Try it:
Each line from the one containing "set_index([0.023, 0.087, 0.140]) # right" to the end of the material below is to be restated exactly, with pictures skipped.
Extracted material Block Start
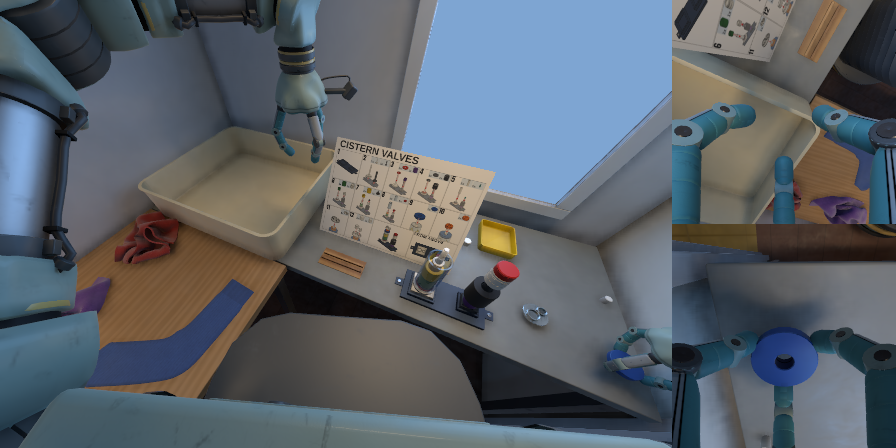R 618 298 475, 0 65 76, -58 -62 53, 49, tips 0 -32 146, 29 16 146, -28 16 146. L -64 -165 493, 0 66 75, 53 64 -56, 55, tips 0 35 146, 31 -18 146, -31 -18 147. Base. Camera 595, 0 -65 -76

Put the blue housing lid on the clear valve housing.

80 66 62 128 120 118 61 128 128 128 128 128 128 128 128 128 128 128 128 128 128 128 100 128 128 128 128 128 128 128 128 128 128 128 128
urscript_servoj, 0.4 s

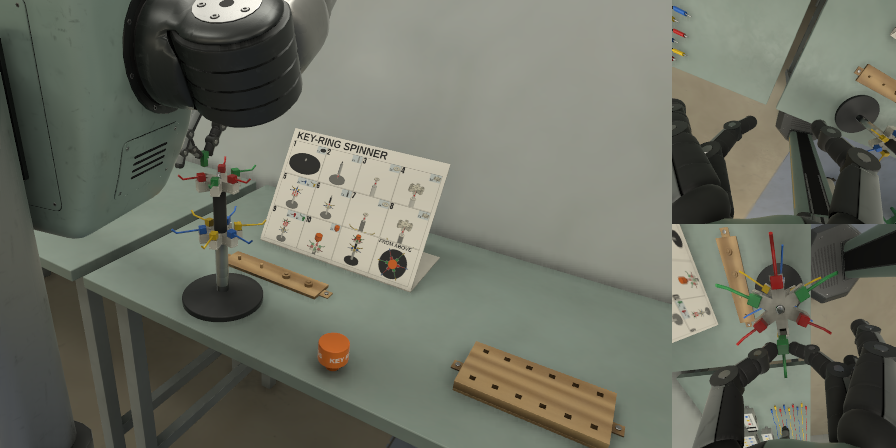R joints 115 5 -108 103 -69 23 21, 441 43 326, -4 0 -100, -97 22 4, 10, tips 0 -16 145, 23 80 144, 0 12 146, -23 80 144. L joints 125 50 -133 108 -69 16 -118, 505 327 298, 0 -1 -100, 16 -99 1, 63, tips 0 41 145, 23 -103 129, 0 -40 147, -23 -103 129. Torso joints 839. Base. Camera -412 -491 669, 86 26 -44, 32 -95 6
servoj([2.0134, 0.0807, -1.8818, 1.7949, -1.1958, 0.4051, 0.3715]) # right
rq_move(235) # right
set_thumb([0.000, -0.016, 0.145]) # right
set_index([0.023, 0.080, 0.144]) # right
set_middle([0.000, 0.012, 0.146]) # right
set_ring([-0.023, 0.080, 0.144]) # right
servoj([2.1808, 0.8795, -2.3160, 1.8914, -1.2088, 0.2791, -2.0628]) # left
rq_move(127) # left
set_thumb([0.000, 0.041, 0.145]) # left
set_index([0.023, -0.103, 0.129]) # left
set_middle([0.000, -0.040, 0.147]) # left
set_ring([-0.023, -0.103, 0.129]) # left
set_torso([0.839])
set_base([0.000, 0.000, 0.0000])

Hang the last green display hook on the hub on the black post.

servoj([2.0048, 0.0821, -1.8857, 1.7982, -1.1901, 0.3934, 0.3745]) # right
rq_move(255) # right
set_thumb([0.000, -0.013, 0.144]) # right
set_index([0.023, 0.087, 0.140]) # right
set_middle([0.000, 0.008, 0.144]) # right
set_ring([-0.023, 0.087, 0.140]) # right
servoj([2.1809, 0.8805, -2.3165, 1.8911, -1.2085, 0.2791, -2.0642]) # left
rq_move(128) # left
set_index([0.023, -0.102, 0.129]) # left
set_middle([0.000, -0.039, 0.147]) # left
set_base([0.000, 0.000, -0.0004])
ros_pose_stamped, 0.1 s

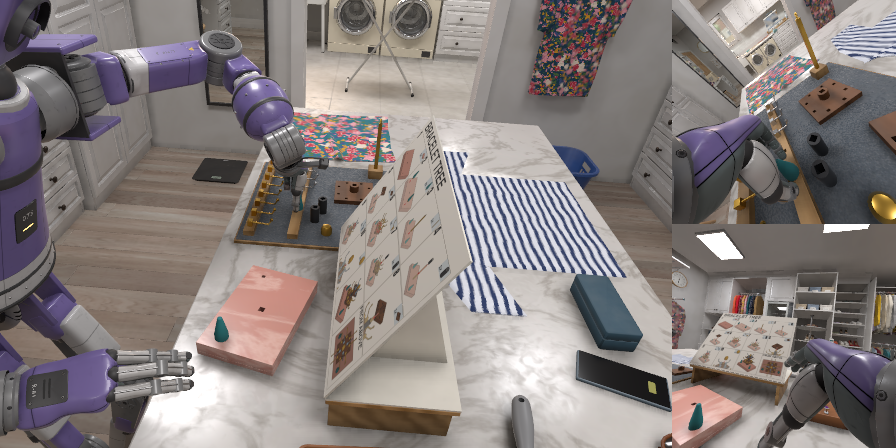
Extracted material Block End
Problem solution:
set_index([0.023, 0.087, 0.140]) # right
set_middle([0.000, 0.008, 0.144]) # right
set_ring([-0.023, 0.087, 0.140]) # right
servoj([2.1809, 0.8805, -2.3165, 1.8911, -1.2085, 0.2791, -2.0642]) # left
rq_move(128) # left
set_index([0.023, -0.102, 0.129]) # left
set_middle([0.000, -0.039, 0.147]) # left
set_base([0.000, 0.000, -0.0004])
ros_pose_stamped, 0.1 s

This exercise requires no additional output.